If true (and I’ve no reason to doubt it; Netcraft know what they’re doing) this is a pretty sad state of affairs. I have two main concerns: Firstly that banks still don’t seem to understand what they’re dealing with, and don’t respect security companies enough to keep up a dialogue with them so these problems are nipped quickly in the bud, and secondly, I suspect these kind of attacks render most ‘anti-phishing tool’s useless. This is not only annoying, but dangerous.

Something I’ve noticed in recent months is a shift on the part of anti-virus manufacturers to push out software that will protect the user from phishing attacks. This is just bad marketing, and foolish. Nothing can protect the individual from phishing attacks than their own wariness and savvy. To suggest tools can will just give people a false sense of security. Examples like this SunTrust case prove the point, which I’ve banged on about for nearly a year now, that phishing is a war of escalating technology and that pushing out some feeble toolbar and suggesting it will protect the user from all such attacks is irresponsible, and thoroughly underestimates the scale of the problem and the kind of adversary we face.

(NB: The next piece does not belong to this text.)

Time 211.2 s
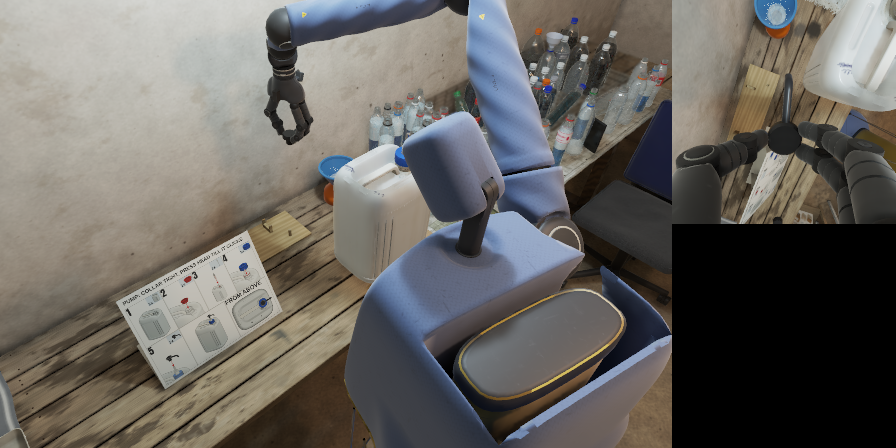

Phishing And The Future Of Banking

Could phishing kill off online banking?
Probably not, but it’s likely to force greater regulation by central banks and others which will, reckon British-based Internet security consultants mi2g, mean “the next generation of electronic banking may have to rely on deeper layers of authentication that couple passwords with biometric security and smart card authentication.”
Mi2g estimate there have been 110 unique incidents of phishing — identity theft by faked emails and/or keyboard-logging viruses — in less than a year. Here’s an abbreviated list:
  • USA (7 banks; 82 incidents)
  • UK (6 banks; 8 incidents)
  • Australia & New Zealand (5 banks; 16 incidents)
  • Canada (2 banks; 2 incidents)
  • Spain (1 bank; 1 incident)
  • Hong Kong and Singapore (1 bank; 1 incident)
  • Latvia (1 bank; 1 incident)

I have to say I think that’s an underestimate. And it’s not quite clear from mi2g’s release as to whether these are successful attempts, or just attempts. Given banks’ reluctance to admit to breaches, I’d guess it’s the latter. And mi2g point out that it’s not just banks that have been attacked: The Federal Bureau of Investigation (FBI) to eCommerce/information portals and their associated payment systems have all been hit. Mi2g counts 90 unique attacks on eBay.

Mi2g say such attacks are getting more, rather than less, successful: “Phishing scams’ success rate has risen from 0.1% on average to 0.5% in the last six months as the techniques have become more sophisticated,” it says.  This would mean thousands of victims and big headaches for banks: “In some instances the genuine web site has to be made inoperable for several hours or even days whilst the targeted bank investigates the extent of the financial fraud and related losses,” says mi2g. 
Claims by mi2g have not always been taken seriously, particularly their estimates of damage. In this case, mi2g reckon that “worldwide economic damage for 2003 from phishing scams is estimated to have been between US $13.5 billion and $16.4 billion… The damage for 2004 has already crossed $8.9 billion in the first two months of the year. ” I know they have some sort of formula for this, but as others have pointed out, these estimates seem to be more designed for grabbing headlines than serious analysis.

That said, phishing is a problem, and I would agree that online banking is going to have to add layers of security to avoid more breaches. But will customers accept that? If online banking gets too fiddly, will folk just give up? Or switch to something else?